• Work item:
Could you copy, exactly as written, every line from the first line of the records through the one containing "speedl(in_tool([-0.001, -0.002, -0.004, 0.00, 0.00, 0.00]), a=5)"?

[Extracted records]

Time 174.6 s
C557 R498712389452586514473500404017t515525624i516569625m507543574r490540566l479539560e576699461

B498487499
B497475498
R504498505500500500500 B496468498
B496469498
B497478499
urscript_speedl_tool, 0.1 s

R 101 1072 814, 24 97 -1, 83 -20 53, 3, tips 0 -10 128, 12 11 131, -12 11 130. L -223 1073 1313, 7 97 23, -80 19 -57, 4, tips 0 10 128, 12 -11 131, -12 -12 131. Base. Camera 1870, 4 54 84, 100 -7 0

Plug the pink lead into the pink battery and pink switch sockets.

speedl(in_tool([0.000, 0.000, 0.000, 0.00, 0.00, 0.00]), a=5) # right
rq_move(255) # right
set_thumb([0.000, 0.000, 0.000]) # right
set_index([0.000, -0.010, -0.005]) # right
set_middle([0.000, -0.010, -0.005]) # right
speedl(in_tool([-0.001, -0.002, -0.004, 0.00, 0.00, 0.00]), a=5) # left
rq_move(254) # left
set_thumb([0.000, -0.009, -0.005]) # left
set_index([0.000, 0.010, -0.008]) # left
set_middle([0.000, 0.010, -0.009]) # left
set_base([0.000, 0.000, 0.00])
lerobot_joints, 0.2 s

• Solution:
Time 174.6 s
C557 R498712389452586514473500404017t515525624i516569625m507543574r490540566l479539560e576699461

B498487499
B497475498
R504498505500500500500 B496468498
B496469498
B497478499
urscript_speedl_tool, 0.1 s

R 101 1072 814, 24 97 -1, 83 -20 53, 3, tips 0 -10 128, 12 11 131, -12 11 130. L -223 1073 1313, 7 97 23, -80 19 -57, 4, tips 0 10 128, 12 -11 131, -12 -12 131. Base. Camera 1870, 4 54 84, 100 -7 0

Plug the pink lead into the pink battery and pink switch sockets.

speedl(in_tool([0.000, 0.000, 0.000, 0.00, 0.00, 0.00]), a=5) # right
rq_move(255) # right
set_thumb([0.000, 0.000, 0.000]) # right
set_index([0.000, -0.010, -0.005]) # right
set_middle([0.000, -0.010, -0.005]) # right
speedl(in_tool([-0.001, -0.002, -0.004, 0.00, 0.00, 0.00]), a=5) # left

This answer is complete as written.